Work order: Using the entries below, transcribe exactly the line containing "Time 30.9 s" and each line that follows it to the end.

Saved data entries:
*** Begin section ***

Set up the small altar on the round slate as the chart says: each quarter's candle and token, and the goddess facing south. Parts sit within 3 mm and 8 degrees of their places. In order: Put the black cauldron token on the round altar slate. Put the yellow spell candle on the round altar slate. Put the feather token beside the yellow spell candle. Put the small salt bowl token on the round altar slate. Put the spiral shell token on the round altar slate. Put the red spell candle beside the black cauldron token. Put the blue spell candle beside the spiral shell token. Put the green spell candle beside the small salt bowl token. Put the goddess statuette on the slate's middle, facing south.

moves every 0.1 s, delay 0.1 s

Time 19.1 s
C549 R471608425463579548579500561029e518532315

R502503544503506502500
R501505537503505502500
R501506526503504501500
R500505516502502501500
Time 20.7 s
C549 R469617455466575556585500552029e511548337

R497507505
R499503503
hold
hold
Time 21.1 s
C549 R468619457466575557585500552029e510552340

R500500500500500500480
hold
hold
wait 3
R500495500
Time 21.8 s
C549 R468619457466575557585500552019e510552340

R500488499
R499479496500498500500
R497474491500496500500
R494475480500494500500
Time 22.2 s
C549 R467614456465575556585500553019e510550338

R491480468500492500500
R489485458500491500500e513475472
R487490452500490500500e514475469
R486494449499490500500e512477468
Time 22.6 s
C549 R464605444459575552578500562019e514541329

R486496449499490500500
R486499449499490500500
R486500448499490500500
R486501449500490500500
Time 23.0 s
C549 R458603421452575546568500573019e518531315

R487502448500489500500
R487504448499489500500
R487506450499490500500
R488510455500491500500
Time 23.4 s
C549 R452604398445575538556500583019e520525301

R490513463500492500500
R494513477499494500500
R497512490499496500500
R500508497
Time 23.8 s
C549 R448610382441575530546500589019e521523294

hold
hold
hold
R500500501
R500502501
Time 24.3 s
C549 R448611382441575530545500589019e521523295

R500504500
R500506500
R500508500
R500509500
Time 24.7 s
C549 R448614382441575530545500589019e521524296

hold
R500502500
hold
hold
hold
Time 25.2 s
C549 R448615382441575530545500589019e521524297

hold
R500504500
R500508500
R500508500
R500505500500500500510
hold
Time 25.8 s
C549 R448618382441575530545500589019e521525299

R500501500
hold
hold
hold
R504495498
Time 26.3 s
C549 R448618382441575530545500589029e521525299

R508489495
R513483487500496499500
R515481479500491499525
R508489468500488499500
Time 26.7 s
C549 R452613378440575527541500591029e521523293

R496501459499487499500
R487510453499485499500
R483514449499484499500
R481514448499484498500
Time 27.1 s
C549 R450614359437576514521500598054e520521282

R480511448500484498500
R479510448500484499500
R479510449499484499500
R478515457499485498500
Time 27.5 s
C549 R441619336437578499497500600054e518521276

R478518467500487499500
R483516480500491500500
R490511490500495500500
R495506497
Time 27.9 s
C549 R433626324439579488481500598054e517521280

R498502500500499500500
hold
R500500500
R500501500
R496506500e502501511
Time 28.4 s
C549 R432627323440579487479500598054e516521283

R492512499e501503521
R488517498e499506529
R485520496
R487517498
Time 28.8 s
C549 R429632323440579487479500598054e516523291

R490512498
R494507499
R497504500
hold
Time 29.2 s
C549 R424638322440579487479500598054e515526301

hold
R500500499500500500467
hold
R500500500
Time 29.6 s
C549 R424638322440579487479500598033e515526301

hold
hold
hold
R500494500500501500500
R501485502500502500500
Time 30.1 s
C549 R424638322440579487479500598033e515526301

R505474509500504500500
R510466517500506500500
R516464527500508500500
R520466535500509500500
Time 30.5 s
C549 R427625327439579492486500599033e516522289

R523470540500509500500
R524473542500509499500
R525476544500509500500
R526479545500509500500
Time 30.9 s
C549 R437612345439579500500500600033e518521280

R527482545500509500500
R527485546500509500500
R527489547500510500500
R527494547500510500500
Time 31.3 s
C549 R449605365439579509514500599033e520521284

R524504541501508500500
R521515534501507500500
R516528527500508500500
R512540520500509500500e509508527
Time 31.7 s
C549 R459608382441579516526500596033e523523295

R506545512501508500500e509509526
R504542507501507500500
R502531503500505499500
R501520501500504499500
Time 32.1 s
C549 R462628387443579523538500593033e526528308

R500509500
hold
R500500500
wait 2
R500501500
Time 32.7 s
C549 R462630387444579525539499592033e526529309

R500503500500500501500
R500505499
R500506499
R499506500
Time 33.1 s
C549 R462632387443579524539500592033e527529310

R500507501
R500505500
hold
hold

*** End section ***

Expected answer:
Time 30.9 s
C549 R437612345439579500500500600033e518521280

R527482545500509500500
R527485546500509500500
R527489547500510500500
R527494547500510500500
Time 31.3 s
C549 R449605365439579509514500599033e520521284

R524504541501508500500
R521515534501507500500
R516528527500508500500
R512540520500509500500e509508527
Time 31.7 s
C549 R459608382441579516526500596033e523523295

R506545512501508500500e509509526
R504542507501507500500
R502531503500505499500
R501520501500504499500
Time 32.1 s
C549 R462628387443579523538500593033e526528308

R500509500
hold
R500500500
wait 2
R500501500
Time 32.7 s
C549 R462630387444579525539499592033e526529309

R500503500500500501500
R500505499
R500506499
R499506500
Time 33.1 s
C549 R462632387443579524539500592033e527529310

R500507501
R500505500
hold
hold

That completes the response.